Two distinct checkpoint mechanisms at different layers. Both exist to keep load() fast on long streams; they fail in different ways and recover from each other.

The two checkpoints

	Cache	Snapshot
Where it lives	In-memory port (`InMemoryCache` LRU by default; pluggable to Redis)	A `__snapshot__` event committed to the store
Lifetime	Process lifetime; lost on restart, eviction	Persists in the event log forever
Created by	`action()` after each commit; `load()` after each non-empty replay	`me.snap?.(snapshot)` callback after a commit
Read by	Every `load()` (cache-first)	`load()` on cold start or cache miss
Granularity	Latest checkpoint per stream	Multiple checkpoints per stream, anchored to specific event IDs
Invalidated by	`ConcurrencyError`, manual `cache().invalidate()`	Never — events are immutable

Why two layers

A long stream needs to be replayed somewhere. The cheapest place is RAM (cache), but RAM is volatile. The next-cheapest is disk-via-DB (snapshot), but reading even one snapshot still costs a round trip. The framework uses both: cache catches the warm case for zero round-trips; snapshots catch the cold-start case to bound replay cost.

Read path — `load()`

                  load(state, stream, asOf?)
                                │
              ┌─────────────────┴─────────────────┐
              │                                   │
          asOf set?                        cache.get(stream)
        (time-travel)                             │
              │                       ┌───────────┴───────────┐
              │                       │                       │
              │                      hit                     miss
              ▼                       ▼                       ▼
          skip cache              cached.state            init state
        with_snaps:true          cached.event_id         with_snaps:true
        scan from asOf           query after             scan from start
              │                  cached.event_id         (snap if any)
              │                       │                       │
              └───────────────────────┼───────────────────────┘
                                      ▼
                                replay events
                                      │
                                      ▼
                        (write cache if replayed > 0
                         and not time-travel)

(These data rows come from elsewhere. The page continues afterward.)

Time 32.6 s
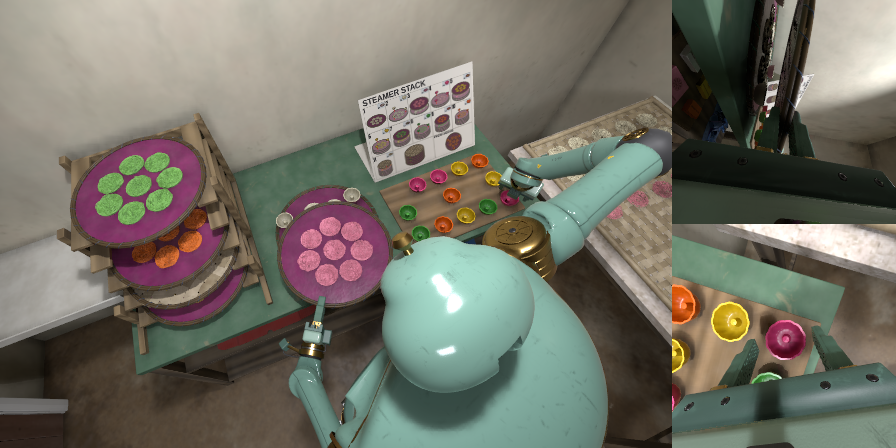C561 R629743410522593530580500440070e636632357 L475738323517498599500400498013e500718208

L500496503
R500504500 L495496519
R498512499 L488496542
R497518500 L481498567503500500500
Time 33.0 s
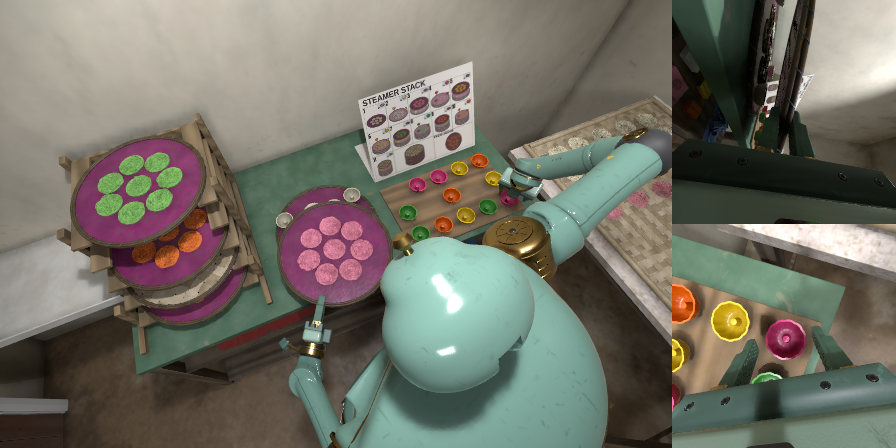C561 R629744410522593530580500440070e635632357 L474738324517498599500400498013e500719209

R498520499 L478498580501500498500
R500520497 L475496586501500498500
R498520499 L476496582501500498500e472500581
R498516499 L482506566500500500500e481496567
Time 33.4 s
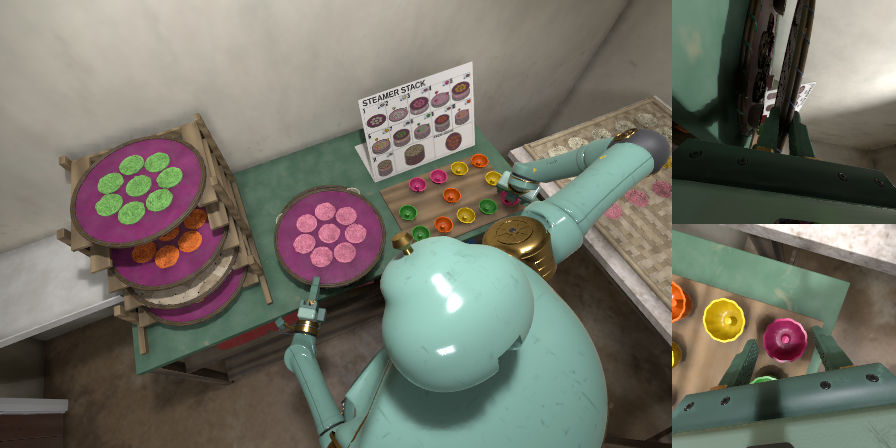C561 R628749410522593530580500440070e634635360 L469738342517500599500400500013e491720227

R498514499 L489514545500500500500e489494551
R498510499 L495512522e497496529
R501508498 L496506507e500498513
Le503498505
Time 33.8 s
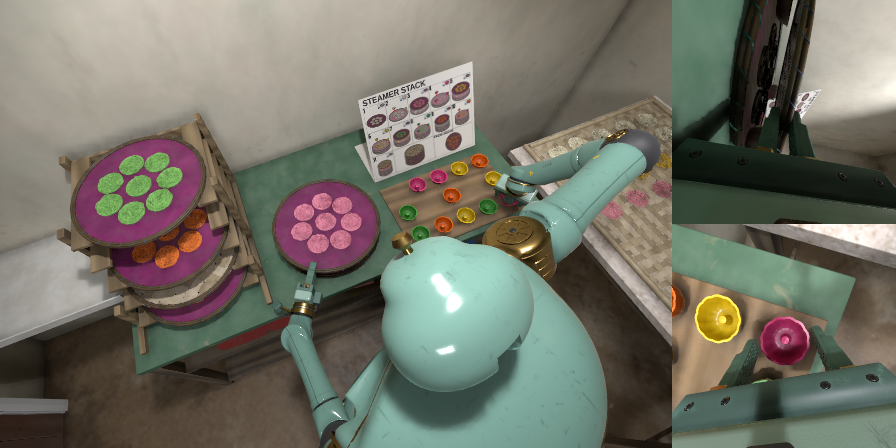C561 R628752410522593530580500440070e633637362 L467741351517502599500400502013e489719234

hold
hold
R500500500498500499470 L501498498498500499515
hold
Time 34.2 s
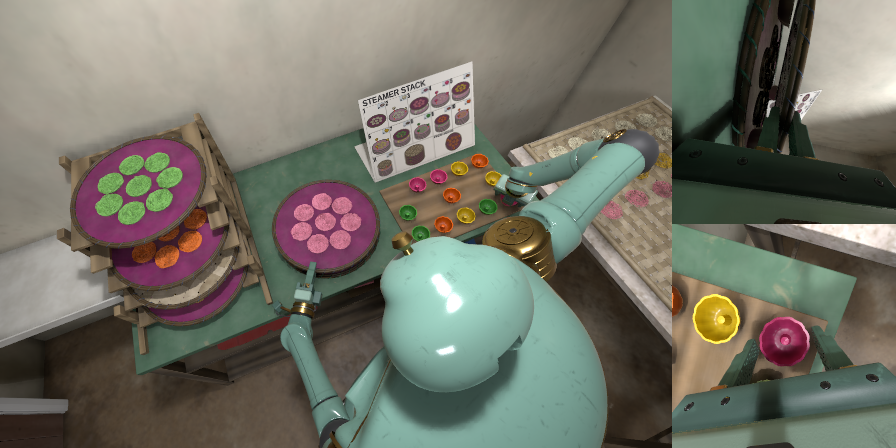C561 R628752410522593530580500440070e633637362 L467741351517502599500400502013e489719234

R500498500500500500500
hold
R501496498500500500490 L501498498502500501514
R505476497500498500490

Three distinct entry conditions, three different store-query shapes:

Cache hit: query after: cached.event_id (no with_snaps). Skip everything older — the cached state is correct as-of the cached event ID.
Cache miss: query from start with with_snaps: true. The query stream will surface any __snapshot__ events; the reducer absorbs the snapshot's state and resets patches to 0.
Time-travel (asOf set): bypass cache entirely, query from start with snapshots, plus the asOf filter (before, created_before, created_after, limit). Time-travel reads must reflect history, not current cached state.

After the loop, if any events were processed (replayed > 0) and we're not in time-travel mode, the cache is updated to the new checkpoint. This is what makes read-heavy paths warm — without it, repeated load()s on the same stream would all be misses.

Why no race protection on the cache write

Two load()s on the same stream can race. If both write to cache, a slower load could overwrite a fresher entry with a stale checkpoint. Doesn't matter:

Cache has v=10 (from some earlier action)
Slow load A starts; reads cache; queries past v=10 — finds nothing new
Concurrent commit happens; action writes cache.set(v=11)
Slow load A finishes (its view is v=10); writes cache.set(v=10)
Cache now has v=10 (stale by one event)
Next load B reads cache (v=10); queries after v=10 — finds the v=11 event
Replays it; writes cache.set(v=11)
Cache is correct.

Step 7 is the key: every load that processes events past the cached point updates the cache. Stale entries are self-correcting on the next access. No version-comparison needed at write time.

Snapshot creation

Snapshots are created by user code via the me.snap? predicate at the end of every action():

const last = snapshots.at(-1)!;
const snapped = me.snap && me.snap(last);
// ... cache.set with patches: snapped ? 0 : last.patches
if (snapped) void snap(last);  // commits a __snapshot__ event, fire-and-forget

The user-supplied predicate decides when to snap. Common patterns:

By patch count: .snap((s) => s.patches >= 50) — every 50 events since last snap.
By time elapsed: keep timestamp on state, snap when Date.now() - state.lastSnapAt > 60_000.
Never: omit .snap(). Streams with bounded length (single-day TTL, capped by app logic) often don't need snapshots.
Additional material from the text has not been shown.